God has done that. But the sinner tramples on Christ's Blood, rejects His infinite mercy, resists His infinite love, and so hardens himself into an eternal sinner; hence he deserves eternal punishment.

If sin is such a crime - and the Bible teaches that it is - then God, as moral Governor of the universe, having provided a perfect way, to place sinners under sentence of punishment.

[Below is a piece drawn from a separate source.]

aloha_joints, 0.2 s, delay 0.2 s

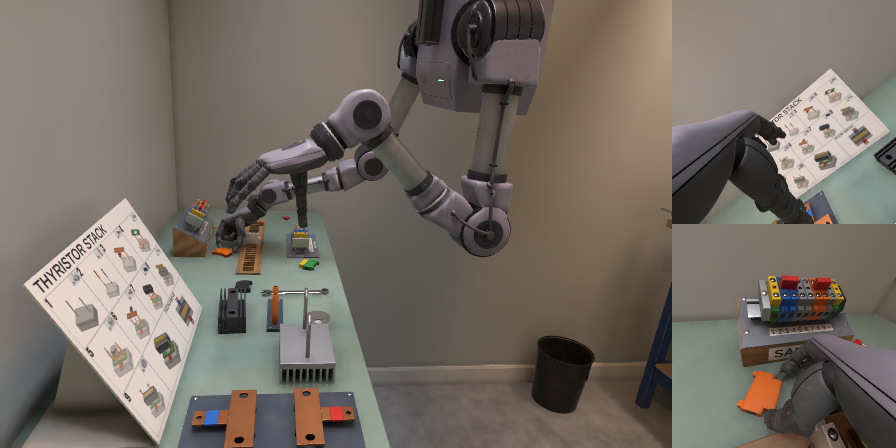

And when God does so my conscience takes God's part against my sensibilities, and pronounces Him just and holy.

Finally, for a man to say, "I believe in Heaven, but I do not believe in hell," is much as though he should say, "I believe in mountains, but not in valleys; in heights, but not in depths." We cannot have mountains without valleys, we cannot have heights without depths, and we cannot have moral and spiritual heights without the awful possibility of moral and spiritual depths, and the depths are always equal to the heights.

The man who chooses the things God chooses, loves the things God loves, and hates the things God hates, and who, with obedient faith, takes up his cross and follows Jesus, will go to the heights of God's holiness and happiness and Heaven; but the man who goes the other way will land in the dark, bottomless abysses of hell. Every man chooses his own way!

Joseph Cook, closed his address at the Chicago Parliament of Religion with these words, which you may put on my tombstone:

Holiness, or Heaven lose.
If what Heaven loves I hate,
Shut for me is Heaven's gate. 
Endless sin means endless woe,
Into endless sin I go.
If my soul from reason rest
Takes from sin its final rent
As the stream its channel grooves,
And within that channel moves;
So does habit's deepest tide
Groove its bed and there abide.
Light obeyed increaseth light;
Light resisted bringeth night.
Who shall give me will to choose,
If the love of light I lose?
Speed, my soul, this instant yield,
Let the light its sceptre wield
While thy God prolongs His grace,
Haste thee to His holy face,
HOW SHALL WE ESCAPE, IF WE NEGLECT SO GREAT SALVATION?
WHATSOEVER A MAN SOWETH, THAT SHALL HE ALSO REAP."